The YouTube Channel for this book, with a complete set of video lectures and hundreds of video explanations of exercises, is at:
https: //www.youtube.com/playlist?list=PLGKxWeKRIy4WVzMzL4OB8HVabYagNrkO5
For more information, see the book webpage at:
http: //www.math.duke.edu/ cbray/mv/
This is a textbook on multivariable calculus, whose target audience is the students in Math 212 at Duke University -- a course in multivariable calculus intended for students majoring in the sciences and engineering. This book has been used in summer offerings of that course several times, taught by Clark Bray.
It is intended to fill a gap in the spectrum of multivariable calculus textbooks. It goes beyond books that are oriented around formulas that students can simply memorize, but it does not include the abstraction and rigor that can be found in books that give the most complete and sophisticated presentations of the material.
This book would be appropriate for use at any university. It assumes only that the student is proficient in single variable calculus and its prerequisites. The material in this book is developed in a way such that students can see a motivation behind the development, not just the results. The emphasis is on giving students a way to visualize the ideas and see the connections between them, with less emphasis on rigor.

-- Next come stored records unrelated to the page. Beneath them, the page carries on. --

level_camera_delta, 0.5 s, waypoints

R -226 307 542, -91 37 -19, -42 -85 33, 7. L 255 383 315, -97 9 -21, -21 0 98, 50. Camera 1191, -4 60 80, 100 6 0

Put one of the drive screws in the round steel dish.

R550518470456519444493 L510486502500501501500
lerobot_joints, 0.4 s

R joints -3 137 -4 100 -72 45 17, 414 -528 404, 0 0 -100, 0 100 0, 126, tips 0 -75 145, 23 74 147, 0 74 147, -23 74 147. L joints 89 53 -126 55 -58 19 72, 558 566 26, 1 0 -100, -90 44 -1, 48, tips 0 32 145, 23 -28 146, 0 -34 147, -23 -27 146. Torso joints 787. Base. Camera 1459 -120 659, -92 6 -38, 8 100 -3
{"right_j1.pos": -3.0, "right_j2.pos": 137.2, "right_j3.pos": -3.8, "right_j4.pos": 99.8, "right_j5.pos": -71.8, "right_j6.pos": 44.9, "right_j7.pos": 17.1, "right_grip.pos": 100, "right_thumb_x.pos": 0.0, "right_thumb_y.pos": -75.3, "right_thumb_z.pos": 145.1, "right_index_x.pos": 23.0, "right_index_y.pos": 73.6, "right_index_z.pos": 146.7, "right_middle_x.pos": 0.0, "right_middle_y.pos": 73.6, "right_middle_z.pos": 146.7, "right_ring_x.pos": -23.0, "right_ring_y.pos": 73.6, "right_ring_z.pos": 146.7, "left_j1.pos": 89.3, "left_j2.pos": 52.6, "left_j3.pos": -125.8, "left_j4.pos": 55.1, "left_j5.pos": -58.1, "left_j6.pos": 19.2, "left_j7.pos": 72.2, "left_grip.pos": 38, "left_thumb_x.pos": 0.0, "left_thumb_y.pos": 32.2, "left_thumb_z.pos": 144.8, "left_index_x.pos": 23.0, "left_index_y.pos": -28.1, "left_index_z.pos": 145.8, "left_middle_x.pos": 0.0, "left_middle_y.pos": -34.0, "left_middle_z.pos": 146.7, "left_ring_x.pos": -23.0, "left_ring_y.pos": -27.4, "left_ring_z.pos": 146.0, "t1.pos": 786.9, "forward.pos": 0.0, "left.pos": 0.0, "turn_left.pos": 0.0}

The book includes substantial applications, including much discussion of gravitational, electric, and magnetic fields, Maxwell's laws, and the relationships of these physical ideas to the vector calculus theorems of Gauss and Stokes. It also includes a brief discussion of linear algebra, allowing for the discussion of the derivative transformation and Jacobian matrices, which are then used often elsewhere in the book. And there are extensive discussions of multivariable functions and the different ways to represent them geometrically, manipulating multivariable equations and the effects on the solution sets.